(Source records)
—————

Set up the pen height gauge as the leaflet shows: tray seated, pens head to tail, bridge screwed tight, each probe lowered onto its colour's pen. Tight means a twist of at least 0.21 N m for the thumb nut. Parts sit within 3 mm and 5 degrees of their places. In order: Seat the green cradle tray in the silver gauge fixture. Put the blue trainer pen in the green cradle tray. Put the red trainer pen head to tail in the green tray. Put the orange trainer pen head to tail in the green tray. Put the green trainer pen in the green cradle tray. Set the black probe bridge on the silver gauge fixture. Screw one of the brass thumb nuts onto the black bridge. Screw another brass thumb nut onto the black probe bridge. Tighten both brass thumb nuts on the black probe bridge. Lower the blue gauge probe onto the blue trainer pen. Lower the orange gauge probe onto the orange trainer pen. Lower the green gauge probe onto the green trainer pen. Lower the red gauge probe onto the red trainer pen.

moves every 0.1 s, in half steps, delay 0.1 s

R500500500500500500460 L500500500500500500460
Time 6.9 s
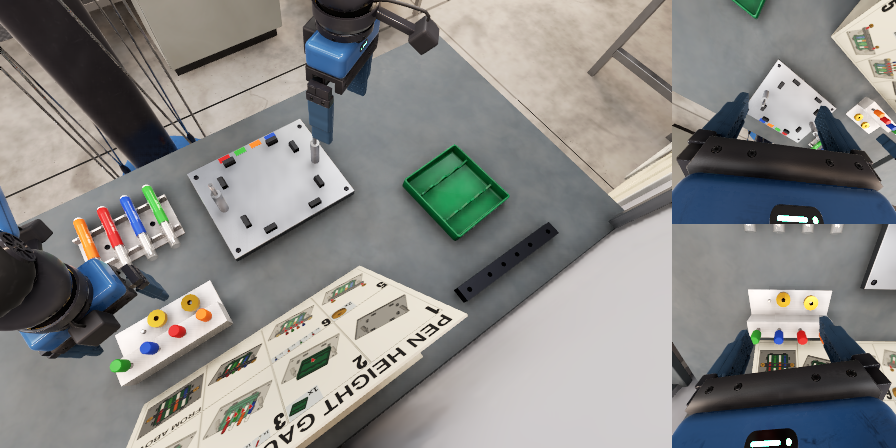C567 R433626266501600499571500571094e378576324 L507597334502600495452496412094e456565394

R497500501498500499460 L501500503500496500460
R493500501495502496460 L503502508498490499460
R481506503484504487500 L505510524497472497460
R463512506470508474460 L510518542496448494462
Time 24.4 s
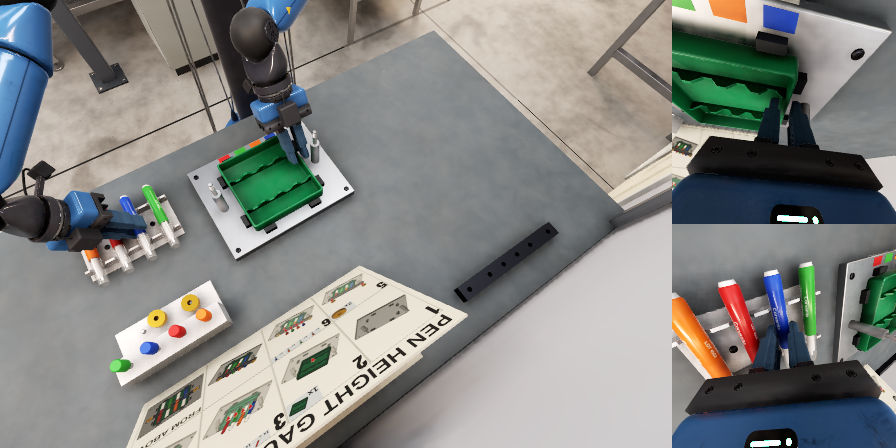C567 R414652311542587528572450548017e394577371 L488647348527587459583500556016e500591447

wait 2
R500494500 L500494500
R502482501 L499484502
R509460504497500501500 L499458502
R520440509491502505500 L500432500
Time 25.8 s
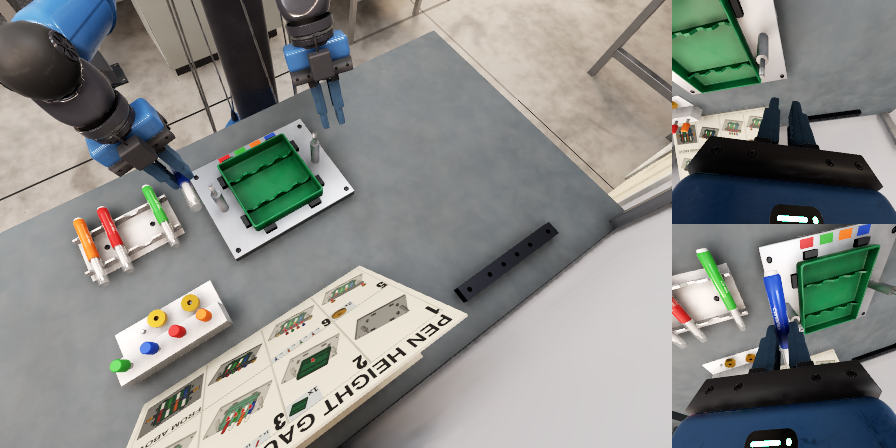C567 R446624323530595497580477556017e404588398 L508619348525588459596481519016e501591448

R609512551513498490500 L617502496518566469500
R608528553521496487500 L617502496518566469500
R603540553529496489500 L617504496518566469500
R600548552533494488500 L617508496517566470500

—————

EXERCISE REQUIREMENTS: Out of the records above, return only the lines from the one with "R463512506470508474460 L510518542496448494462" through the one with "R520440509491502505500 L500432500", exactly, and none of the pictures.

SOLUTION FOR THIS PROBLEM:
R463512506470508474460 L510518542496448494462
Time 24.4 s
C567 R414652311542587528572450548017e394577371 L488647348527587459583500556016e500591447

wait 2
R500494500 L500494500
R502482501 L499484502
R509460504497500501500 L499458502
R520440509491502505500 L500432500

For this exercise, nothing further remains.